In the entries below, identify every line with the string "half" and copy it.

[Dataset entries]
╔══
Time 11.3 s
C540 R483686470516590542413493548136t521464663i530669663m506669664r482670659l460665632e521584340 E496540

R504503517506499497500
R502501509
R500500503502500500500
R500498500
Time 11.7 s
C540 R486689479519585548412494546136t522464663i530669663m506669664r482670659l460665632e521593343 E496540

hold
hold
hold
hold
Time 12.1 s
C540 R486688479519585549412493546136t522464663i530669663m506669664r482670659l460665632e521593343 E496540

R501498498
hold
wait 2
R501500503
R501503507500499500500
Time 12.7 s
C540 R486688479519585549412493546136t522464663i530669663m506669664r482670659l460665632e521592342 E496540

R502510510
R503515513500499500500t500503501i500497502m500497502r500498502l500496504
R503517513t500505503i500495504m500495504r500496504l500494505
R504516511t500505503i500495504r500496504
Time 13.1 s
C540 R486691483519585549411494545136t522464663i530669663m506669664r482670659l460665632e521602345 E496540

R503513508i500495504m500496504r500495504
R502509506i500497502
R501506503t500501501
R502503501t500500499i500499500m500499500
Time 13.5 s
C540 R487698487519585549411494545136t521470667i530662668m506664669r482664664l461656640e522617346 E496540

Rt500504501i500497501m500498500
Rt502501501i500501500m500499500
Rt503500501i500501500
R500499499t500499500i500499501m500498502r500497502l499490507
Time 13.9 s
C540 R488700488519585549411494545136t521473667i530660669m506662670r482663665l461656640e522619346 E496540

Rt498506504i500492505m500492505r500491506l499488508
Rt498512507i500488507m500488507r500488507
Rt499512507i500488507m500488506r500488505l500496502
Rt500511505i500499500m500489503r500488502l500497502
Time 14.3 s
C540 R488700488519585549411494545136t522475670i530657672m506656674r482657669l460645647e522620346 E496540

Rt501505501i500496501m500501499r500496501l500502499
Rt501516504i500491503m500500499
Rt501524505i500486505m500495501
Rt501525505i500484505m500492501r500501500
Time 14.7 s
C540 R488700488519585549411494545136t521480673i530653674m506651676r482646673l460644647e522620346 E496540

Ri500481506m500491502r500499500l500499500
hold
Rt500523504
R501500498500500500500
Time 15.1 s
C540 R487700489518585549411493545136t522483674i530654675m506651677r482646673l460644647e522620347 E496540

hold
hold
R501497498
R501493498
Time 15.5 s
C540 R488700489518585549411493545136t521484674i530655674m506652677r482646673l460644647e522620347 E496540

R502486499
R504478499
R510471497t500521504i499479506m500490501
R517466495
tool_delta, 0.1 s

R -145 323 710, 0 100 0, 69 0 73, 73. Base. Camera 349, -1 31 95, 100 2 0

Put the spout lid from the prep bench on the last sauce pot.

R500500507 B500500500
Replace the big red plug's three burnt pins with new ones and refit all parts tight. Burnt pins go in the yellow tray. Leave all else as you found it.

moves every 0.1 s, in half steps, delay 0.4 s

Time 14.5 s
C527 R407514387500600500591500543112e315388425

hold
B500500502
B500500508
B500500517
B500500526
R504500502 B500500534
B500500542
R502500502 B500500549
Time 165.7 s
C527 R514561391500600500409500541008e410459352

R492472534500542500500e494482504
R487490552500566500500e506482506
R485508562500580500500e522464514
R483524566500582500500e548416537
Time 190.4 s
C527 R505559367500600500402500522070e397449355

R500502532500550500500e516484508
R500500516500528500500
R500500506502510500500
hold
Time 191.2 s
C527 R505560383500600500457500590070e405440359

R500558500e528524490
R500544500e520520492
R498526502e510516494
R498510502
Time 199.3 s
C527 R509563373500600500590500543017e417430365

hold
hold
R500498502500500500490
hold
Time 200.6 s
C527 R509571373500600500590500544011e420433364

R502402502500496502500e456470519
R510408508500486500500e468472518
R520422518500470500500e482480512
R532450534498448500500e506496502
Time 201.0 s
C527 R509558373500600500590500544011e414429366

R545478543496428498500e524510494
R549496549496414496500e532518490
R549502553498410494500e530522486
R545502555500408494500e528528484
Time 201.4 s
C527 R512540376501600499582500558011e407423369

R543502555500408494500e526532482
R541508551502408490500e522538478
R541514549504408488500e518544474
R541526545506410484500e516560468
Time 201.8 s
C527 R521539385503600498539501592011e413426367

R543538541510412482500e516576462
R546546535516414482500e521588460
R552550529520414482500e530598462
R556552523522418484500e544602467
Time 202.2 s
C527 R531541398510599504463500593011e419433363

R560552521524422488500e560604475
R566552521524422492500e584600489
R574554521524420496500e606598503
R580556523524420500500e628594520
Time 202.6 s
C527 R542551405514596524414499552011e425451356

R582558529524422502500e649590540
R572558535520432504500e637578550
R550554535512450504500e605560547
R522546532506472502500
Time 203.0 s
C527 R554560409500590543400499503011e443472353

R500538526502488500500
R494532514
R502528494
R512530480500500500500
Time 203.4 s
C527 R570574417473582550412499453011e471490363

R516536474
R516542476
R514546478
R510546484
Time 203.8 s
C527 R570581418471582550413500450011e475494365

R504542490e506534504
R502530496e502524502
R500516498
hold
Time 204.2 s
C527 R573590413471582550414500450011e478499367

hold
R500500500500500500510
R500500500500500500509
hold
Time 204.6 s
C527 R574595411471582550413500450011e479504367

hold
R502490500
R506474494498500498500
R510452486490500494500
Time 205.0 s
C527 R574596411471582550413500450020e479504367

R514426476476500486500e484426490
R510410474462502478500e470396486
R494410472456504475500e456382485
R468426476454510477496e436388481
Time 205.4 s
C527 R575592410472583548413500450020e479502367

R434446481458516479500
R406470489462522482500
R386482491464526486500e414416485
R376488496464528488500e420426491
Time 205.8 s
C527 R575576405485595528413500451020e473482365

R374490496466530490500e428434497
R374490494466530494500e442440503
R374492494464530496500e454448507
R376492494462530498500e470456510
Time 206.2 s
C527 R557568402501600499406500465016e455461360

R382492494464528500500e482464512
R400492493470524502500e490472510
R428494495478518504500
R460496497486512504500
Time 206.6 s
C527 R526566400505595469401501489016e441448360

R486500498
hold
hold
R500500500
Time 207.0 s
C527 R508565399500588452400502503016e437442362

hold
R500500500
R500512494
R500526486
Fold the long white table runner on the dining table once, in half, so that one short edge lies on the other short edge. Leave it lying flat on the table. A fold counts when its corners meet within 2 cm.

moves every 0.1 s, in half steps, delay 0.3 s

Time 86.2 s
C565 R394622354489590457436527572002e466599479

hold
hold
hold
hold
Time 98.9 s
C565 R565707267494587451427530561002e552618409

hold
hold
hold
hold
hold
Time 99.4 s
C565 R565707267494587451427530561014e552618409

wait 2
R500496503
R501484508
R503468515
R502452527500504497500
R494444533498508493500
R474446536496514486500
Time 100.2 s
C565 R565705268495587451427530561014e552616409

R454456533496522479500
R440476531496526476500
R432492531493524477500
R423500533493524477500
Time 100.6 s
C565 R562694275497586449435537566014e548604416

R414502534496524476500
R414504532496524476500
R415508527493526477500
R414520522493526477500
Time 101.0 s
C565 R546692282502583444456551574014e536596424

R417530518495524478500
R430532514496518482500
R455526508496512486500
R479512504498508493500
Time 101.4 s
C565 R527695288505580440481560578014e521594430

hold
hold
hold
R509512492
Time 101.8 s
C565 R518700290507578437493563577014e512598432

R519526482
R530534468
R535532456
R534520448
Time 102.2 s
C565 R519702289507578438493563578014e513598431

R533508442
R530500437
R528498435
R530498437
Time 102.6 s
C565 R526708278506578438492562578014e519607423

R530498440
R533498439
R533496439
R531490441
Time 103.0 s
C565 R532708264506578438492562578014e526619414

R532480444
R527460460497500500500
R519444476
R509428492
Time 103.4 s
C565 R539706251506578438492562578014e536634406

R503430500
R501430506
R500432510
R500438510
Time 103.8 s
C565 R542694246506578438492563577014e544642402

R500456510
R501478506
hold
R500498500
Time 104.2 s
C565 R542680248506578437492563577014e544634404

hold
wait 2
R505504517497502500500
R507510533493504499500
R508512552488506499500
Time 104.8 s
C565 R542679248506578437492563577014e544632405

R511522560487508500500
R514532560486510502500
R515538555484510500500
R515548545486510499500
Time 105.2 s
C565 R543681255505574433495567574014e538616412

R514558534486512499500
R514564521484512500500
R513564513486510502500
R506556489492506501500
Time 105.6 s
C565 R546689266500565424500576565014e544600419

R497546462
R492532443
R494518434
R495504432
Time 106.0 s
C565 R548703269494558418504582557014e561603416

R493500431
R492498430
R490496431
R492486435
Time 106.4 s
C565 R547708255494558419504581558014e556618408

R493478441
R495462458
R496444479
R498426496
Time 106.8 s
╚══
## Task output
moves every 0.1 s, in half steps, delay 0.4 s
Fold the long white table runner on the dining table once, in half, so that one short edge lies on the other short edge. Leave it lying flat on the table. A fold counts when its corners meet within 2 cm.
moves every 0.1 s, in half steps, delay 0.3 s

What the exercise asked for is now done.